AI’s Potential in Inpatient Clinical CareBy: Caregility Team
Traditionally, healthcare has been regarded as a laggard in embracing IT innovations, primarily due to the inherent complexity of care delivery and the stringent regulatory environment. However, this perception is undergoing a significant transformation. The widespread adoption of acute telehealth has played a pivotal role in this shift, providing care teams with valuable hands-on experience that has helped build trust in health technology. As a result, healthcare professionals have become more comfortable with and open to leveraging digital health tools in their daily practices.
This newfound receptivity to digital enablement has set the stage for a remarkable leap forward in the industry. This is evidenced by the recent surge of interest in artificial intelligence (AI) in healthcare. The proliferation of generative AI and the urgent need to find new solutions to the ongoing staffing crisis are further fueling interest in exploring AI’s place in clinical care.
Although headway has been made regarding operational use cases for machine learning-based AI in backend process improvements, healthcare teams are eager to identify and implement AI solutions that can enhance clinical workflows, produce more precise diagnoses, and improve patient outcomes.
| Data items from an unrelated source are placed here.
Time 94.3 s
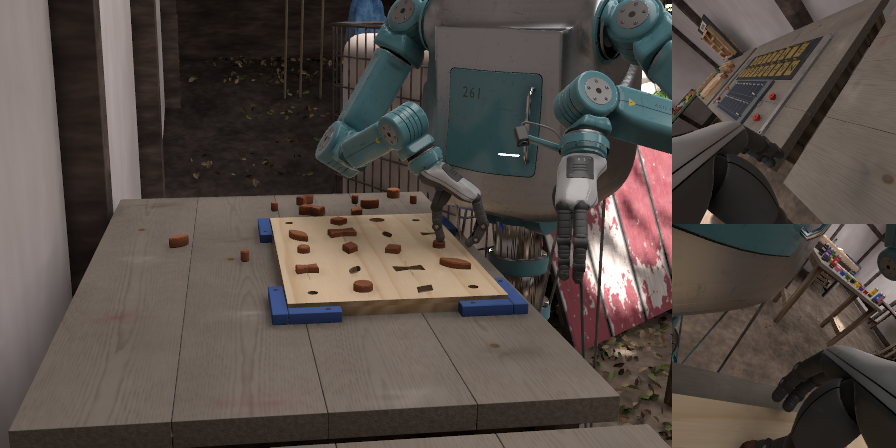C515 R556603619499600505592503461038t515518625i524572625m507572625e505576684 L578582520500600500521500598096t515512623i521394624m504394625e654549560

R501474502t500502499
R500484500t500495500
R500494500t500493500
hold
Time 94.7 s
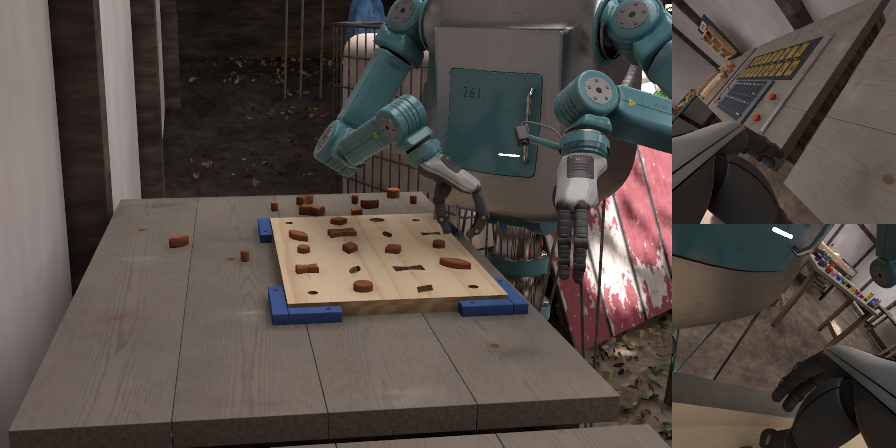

For the many hospitals equipped with synchronous, audio/video-based telehealth services at the bedside, infrastructure exists to introduce AI services at the point of care as well.
In the realm of virtual care, the evolution of intelligent telehealth endpoints has been remarkable. As telehealth has evolved from audio-only interactions to feature-rich video encounters, camera and microphone quality have improved to keep pace. One noteworthy development is the integration of edge computing capabilities into telehealth endpoints, enabling the support of AI applications. New multiplexing technology supports multiple cameras, allowing care teams to simultaneously support virtual patient engagement and video-based AI solutions.
In addition to high-fidelity camera and microphone arrays, new sensors such as radar technology are making their way into telehealth platforms. These sensors are capable of continuously capturing valuable clinical data while minimizing disruption to the care process. These advancements in telehealth are allowing care teams to infuse AI services such as Augmented Observation and Vitals Trending into bedside care processes, arming clinical teams with patient safety reinforcement tools that reduce pressure on staff and lead to better outcomes.
Promise and Precautions in Clinical AI
While the adoption of AI in healthcare holds immense promise, it also comes with its set of challenges and precautions.
In a recent interview with Healthcare IT Today editor John Lynn at the 2023 HLTH conference, Caregility Chief Product and Engineering Officer Kedar Ganta lauded AI’s ability to bring in ambient intelligence from audio, video, and sensor feeds, “whether it’s collecting vitals or documenting notes for the clinician.” This technology operates in the background, collecting vital patient information and supporting care processes without causing disruption.
Ganta does note, however, that amidst the excitement surrounding AI, the topics of trust and accountability often receive insufficient attention. Establishing patient and provider trust in AI systems is crucial. “This is where regulation comes into the picture,” says Ganta. “It’s a balance between over-regulating something versus promoting innovation.” Reliable data and transparency in AI solutions are essential for building trust, and the inner workings of AI algorithms should be shared with providers to enhance visibility into these factors.
Additionally, “providers should have the ability to override the AI decision” Ganta advises. Creating a regulatory framework and an independent body to oversee AI in healthcare is vital to address these concerns. As AI continues to reshape the healthcare landscape, these discussions about trust, regulation, and accountability are essential for harnessing the full potential of AI while safeguarding patient wellbeing.
As the healthcare industry continues to embrace these advancements, the future holds exciting possibilities for improved patient outcomes and experiences.